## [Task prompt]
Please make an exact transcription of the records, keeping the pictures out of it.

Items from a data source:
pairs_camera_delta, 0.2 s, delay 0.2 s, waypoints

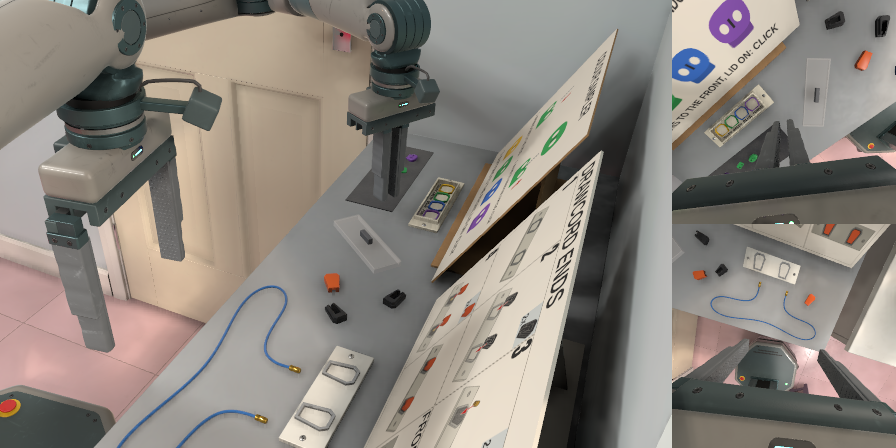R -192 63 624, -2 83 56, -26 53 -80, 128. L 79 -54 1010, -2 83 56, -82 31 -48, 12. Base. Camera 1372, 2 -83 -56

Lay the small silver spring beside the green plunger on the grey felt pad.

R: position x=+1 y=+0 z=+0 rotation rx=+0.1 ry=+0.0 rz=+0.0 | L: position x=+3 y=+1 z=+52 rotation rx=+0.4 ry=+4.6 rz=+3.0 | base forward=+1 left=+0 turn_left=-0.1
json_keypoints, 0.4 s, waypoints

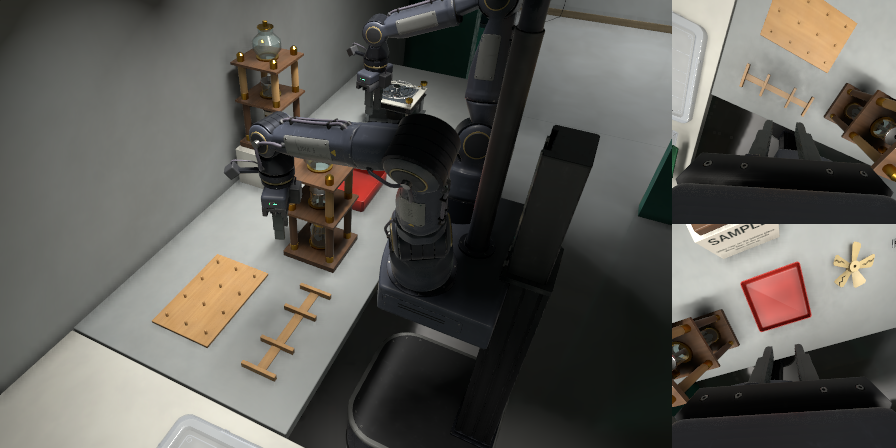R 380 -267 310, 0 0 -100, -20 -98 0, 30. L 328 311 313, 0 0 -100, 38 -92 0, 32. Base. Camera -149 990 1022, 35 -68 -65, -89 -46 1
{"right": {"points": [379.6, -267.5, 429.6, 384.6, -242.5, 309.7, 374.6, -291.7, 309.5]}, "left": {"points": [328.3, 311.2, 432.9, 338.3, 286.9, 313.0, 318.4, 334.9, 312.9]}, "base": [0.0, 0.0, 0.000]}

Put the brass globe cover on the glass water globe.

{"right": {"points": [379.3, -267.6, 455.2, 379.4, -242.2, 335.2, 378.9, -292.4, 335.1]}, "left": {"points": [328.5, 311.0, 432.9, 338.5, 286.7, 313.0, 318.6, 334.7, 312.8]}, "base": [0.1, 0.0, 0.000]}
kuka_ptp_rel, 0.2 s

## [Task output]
pairs_camera_delta, 0.2 s, delay 0.2 s, waypoints

R -192 63 624, -2 83 56, -26 53 -80, 128. L 79 -54 1010, -2 83 56, -82 31 -48, 12. Base. Camera 1372, 2 -83 -56

Lay the small silver spring beside the green plunger on the grey felt pad.

R: position x=+1 y=+0 z=+0 rotation rx=+0.1 ry=+0.0 rz=+0.0 | L: position x=+3 y=+1 z=+52 rotation rx=+0.4 ry=+4.6 rz=+3.0 | base forward=+1 left=+0 turn_left=-0.1
json_keypoints, 0.4 s, waypoints

R 380 -267 310, 0 0 -100, -20 -98 0, 30. L 328 311 313, 0 0 -100, 38 -92 0, 32. Base. Camera -149 990 1022, 35 -68 -65, -89 -46 1
{"right": {"points": [379.6, -267.5, 429.6, 384.6, -242.5, 309.7, 374.6, -291.7, 309.5]}, "left": {"points": [328.3, 311.2, 432.9, 338.3, 286.9, 313.0, 318.4, 334.9, 312.9]}, "base": [0.0, 0.0, 0.000]}

Put the brass globe cover on the glass water globe.

{"right": {"points": [379.3, -267.6, 455.2, 379.4, -242.2, 335.2, 378.9, -292.4, 335.1]}, "left": {"points": [328.5, 311.0, 432.9, 338.5, 286.7, 313.0, 318.6, 334.7, 312.8]}, "base": [0.1, 0.0, 0.000]}
kuka_ptp_rel, 0.2 s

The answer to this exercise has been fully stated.